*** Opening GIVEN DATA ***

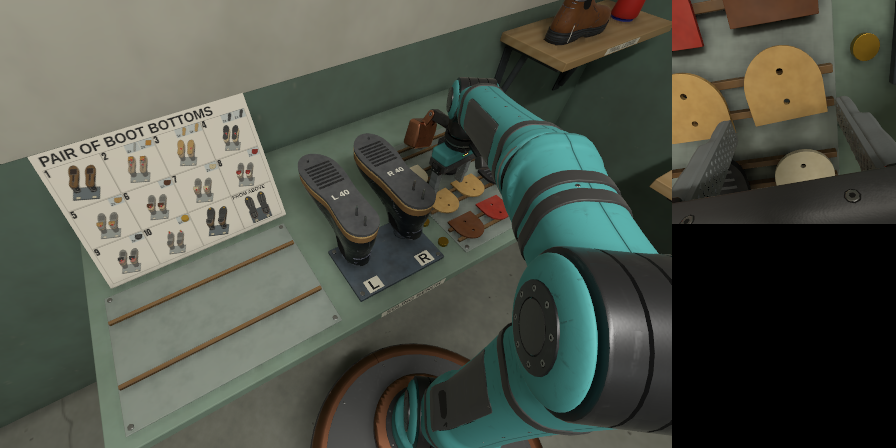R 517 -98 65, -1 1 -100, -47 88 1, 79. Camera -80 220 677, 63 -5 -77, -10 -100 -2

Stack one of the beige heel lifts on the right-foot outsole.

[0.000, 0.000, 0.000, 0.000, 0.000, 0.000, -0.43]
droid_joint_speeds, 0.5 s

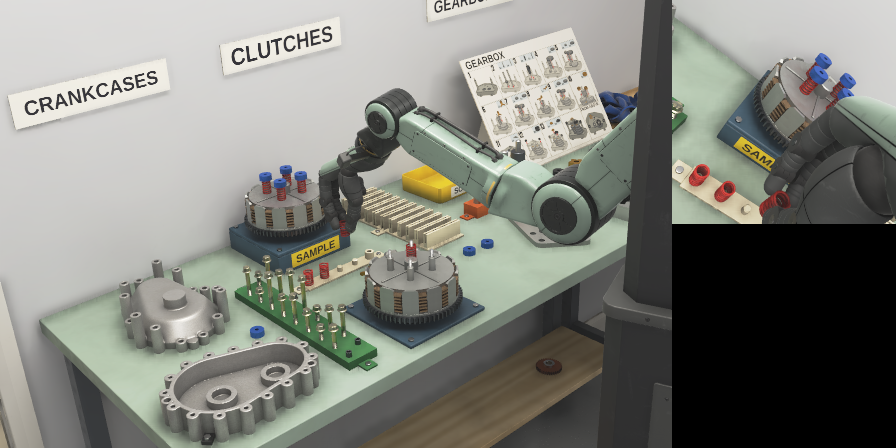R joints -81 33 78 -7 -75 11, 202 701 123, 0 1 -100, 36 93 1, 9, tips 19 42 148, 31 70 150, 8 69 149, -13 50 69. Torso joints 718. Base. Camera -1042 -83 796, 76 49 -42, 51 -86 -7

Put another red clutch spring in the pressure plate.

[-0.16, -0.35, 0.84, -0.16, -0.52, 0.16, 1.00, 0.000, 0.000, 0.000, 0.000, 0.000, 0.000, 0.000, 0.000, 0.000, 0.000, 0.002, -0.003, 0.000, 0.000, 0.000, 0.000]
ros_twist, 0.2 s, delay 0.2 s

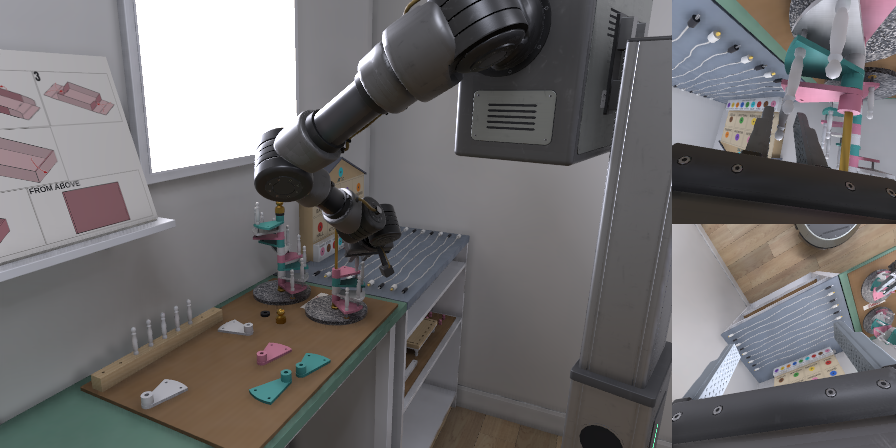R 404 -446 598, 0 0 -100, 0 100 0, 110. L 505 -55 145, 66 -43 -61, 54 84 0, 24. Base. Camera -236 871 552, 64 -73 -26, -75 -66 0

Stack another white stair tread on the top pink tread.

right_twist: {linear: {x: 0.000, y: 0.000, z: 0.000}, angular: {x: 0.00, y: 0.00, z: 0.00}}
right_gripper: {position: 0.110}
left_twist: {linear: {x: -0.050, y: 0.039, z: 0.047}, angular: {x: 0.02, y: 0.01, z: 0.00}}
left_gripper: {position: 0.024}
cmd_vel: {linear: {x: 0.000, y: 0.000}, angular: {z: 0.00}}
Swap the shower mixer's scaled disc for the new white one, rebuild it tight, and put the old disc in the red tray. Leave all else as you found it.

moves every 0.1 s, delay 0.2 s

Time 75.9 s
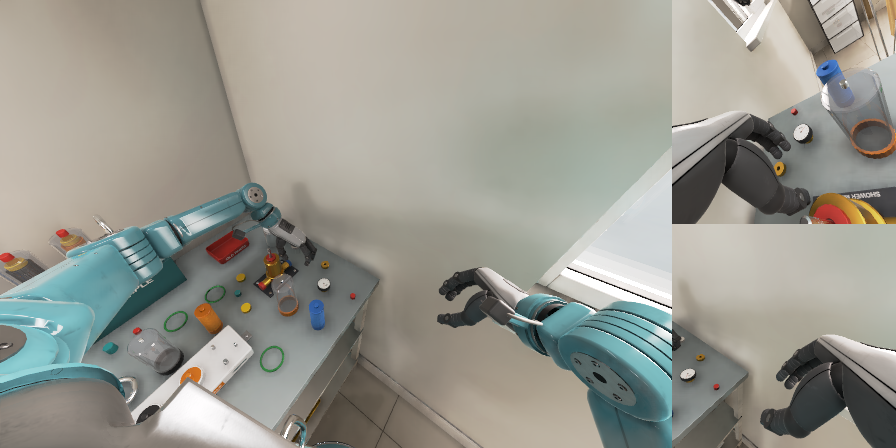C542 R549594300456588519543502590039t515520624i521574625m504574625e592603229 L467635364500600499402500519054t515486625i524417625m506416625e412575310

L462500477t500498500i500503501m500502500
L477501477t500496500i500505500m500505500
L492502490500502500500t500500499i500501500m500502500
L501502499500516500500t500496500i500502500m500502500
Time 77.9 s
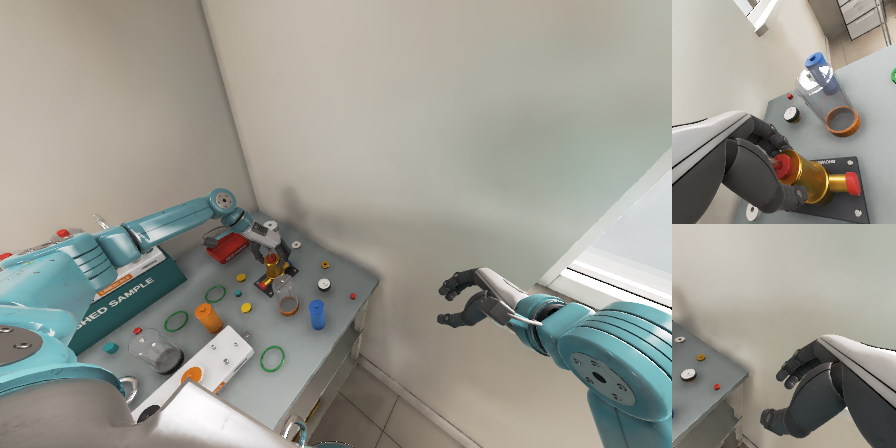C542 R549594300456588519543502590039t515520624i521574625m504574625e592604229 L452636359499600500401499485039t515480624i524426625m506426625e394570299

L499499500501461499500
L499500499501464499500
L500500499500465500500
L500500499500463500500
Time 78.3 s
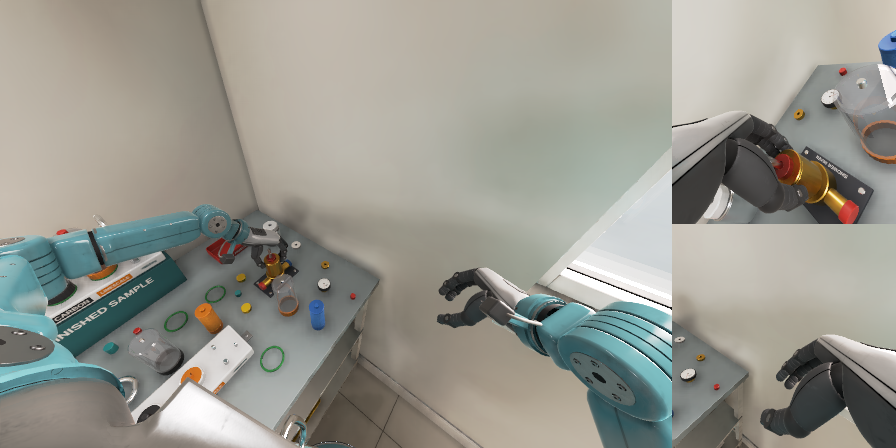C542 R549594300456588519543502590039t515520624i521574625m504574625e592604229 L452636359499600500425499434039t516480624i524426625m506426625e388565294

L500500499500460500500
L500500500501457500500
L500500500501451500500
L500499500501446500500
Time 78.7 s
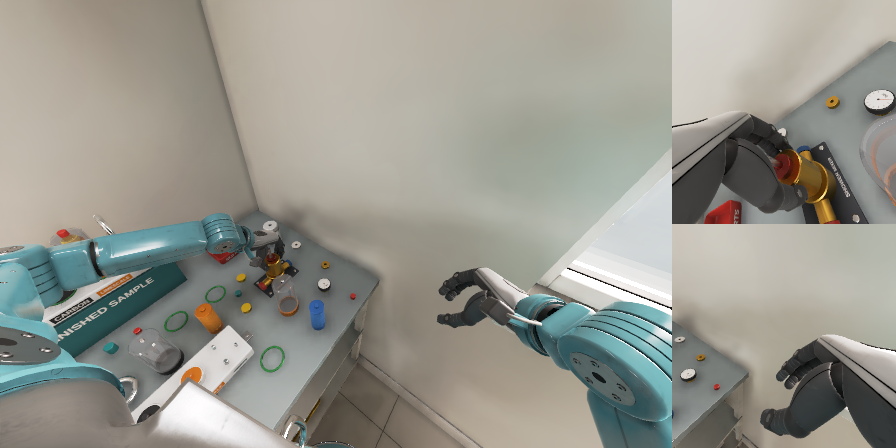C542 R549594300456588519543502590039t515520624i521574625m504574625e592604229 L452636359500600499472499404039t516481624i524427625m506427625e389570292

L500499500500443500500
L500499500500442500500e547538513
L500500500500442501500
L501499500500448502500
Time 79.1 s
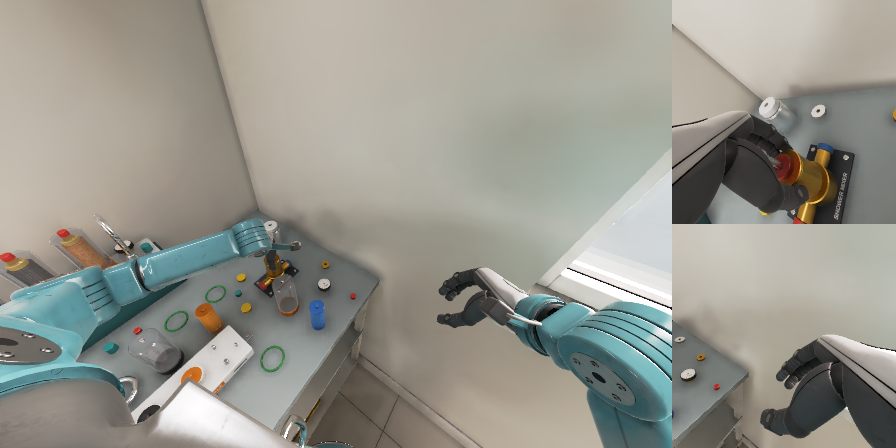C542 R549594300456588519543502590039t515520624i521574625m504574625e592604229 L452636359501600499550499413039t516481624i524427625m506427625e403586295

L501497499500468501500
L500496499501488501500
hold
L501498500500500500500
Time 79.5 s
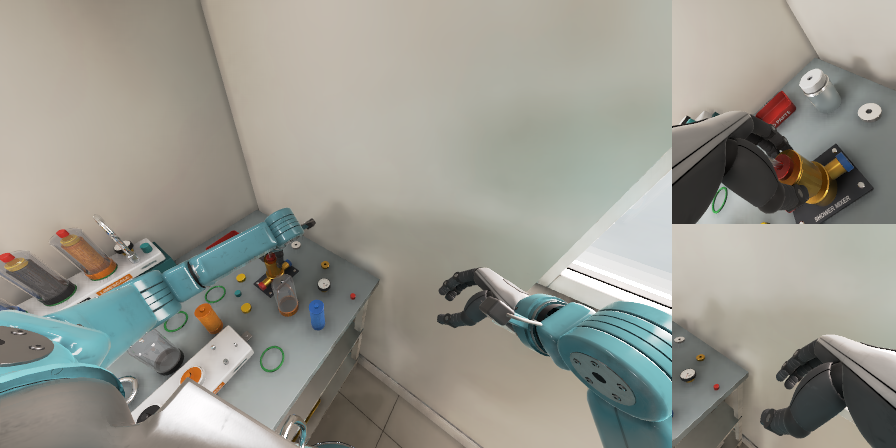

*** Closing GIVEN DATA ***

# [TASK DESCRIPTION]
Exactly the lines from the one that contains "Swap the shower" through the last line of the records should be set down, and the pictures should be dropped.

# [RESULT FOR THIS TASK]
Swap the shower mixer's scaled disc for the new white one, rebuild it tight, and put the old disc in the red tray. Leave all else as you found it.

moves every 0.1 s, delay 0.2 s

Time 75.9 s
C542 R549594300456588519543502590039t515520624i521574625m504574625e592603229 L467635364500600499402500519054t515486625i524417625m506416625e412575310

L462500477t500498500i500503501m500502500
L477501477t500496500i500505500m500505500
L492502490500502500500t500500499i500501500m500502500
L501502499500516500500t500496500i500502500m500502500
Time 77.9 s
C542 R549594300456588519543502590039t515520624i521574625m504574625e592604229 L452636359499600500401499485039t515480624i524426625m506426625e394570299

L499499500501461499500
L499500499501464499500
L500500499500465500500
L500500499500463500500
Time 78.3 s
C542 R549594300456588519543502590039t515520624i521574625m504574625e592604229 L452636359499600500425499434039t516480624i524426625m506426625e388565294

L500500499500460500500
L500500500501457500500
L500500500501451500500
L500499500501446500500
Time 78.7 s
C542 R549594300456588519543502590039t515520624i521574625m504574625e592604229 L452636359500600499472499404039t516481624i524427625m506427625e389570292

L500499500500443500500
L500499500500442500500e547538513
L500500500500442501500
L501499500500448502500
Time 79.1 s
C542 R549594300456588519543502590039t515520624i521574625m504574625e592604229 L452636359501600499550499413039t516481624i524427625m506427625e403586295

L501497499500468501500
L500496499501488501500
hold
L501498500500500500500
Time 79.5 s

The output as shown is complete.